Let $n>1$ be a positive integer. Show that the functional $$S[y]=\int_{0}^{1}(y')^{n}e^{y}dx, \quad y(0)=1,\quad y(1)=A>1,$$ has a stationary path given by $$y=n \ln(cx+e^{1/n}),$$ where $$c=e^{A/n}-e^{1/n}.$$ Use the Jacobi equation to determine the nature of this stationary path.
Here's my work:
Let $n>1$ be a positive integer.
Consider the functional $S[y]=\int_{0}^{1}(y')^{n}e^{y}dx, y(0)=1, y(1)=A>1$.
Note that the Euler-Lagrange equation is $\frac{d}{dx}(\frac{\partial F}{\partial y'})-\frac{\partial F}{\partial y}=0, y(a)=A, y(b)=B$ for the functional $S[y]=\int_{a}^{b}F(x, y, y')dx, y(a)=A, y(b)=B$.
First, we compute $\frac{\partial F}{\partial y'}$ and $\frac{\partial F}{\partial y}$ where $F(x, y, y')=(y')^{n}e^{y}$.
Observe that $\frac{\partial F}{\partial y'}=n(y')^{n-1}e^{y}$ and $\frac{\partial F}{\partial y}=(y')^{n}e^{y}$.
This means $\frac{d}{dx}(\frac{\partial F}{\partial y'})=n(y')^{n-1}e^{y}+n(n-1)(y')^{n-2}y''e^{y}$.
Now we have $\frac{d}{dx}(\frac{\partial F}{\partial y'})-\frac{\partial F}{\partial y}=0\implies n(y')^{n-1}e^{y}+n(n-1)(y')^{n-2}y''e^{y}-(y')^{n}e^{y}=0\implies (y')^{n-2}e^{y}[n(n-1)y''+n(y')-(y')^2]=0$.

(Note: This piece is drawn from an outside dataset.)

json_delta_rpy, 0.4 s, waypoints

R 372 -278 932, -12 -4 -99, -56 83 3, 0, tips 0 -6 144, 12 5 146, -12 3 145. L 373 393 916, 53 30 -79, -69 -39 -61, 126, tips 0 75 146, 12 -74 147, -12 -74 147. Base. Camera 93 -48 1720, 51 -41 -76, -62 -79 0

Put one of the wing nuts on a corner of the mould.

This implies $n(n-1)y''+ny'-y'^2=0$.
From here I'm stuck. How should I proceed and solve this second-order differential equation to get the given stationary path? And how to use the Jacobi equation to determine the nature of this stationary path?
Hints:
Since OP's Lagrangian $$L~=~(y^{\prime})^ne^y \tag{1}$$ does not depend explicitly on the independent variable $x$, the Beltrami identity yields a first integral/conserved quantity $$ {\rm const}~\stackrel{\text{Bel. id.}}{=}~ \left(y^{\prime}\frac{\partial}{\partial y^{\prime}}-1\right)L~\stackrel{(1)}{=}~(n-1)L. \tag{2}$$
So (the $n$th root of) the Lagrangian $L$ is a first integral/conserved quantity $$ {\rm const}~\stackrel{(2)}{=}~L^{1/n}~\stackrel{(1)}{=}~y^{\prime}e^{y/n}~=~n\frac{de^{y/n}}{dx}.\tag{3}$$
Hence $$e^{y/n}~\stackrel{(3)}{=}~ax+b\tag{4}$$ is an affine function of $x$, and therefore the stationary path is of the form $$ y~\stackrel{(4)}{=}~n\ln(ax+b).\tag{5}$$ Finally apply OP's boundary conditions to determine the constants $a$ and $b$.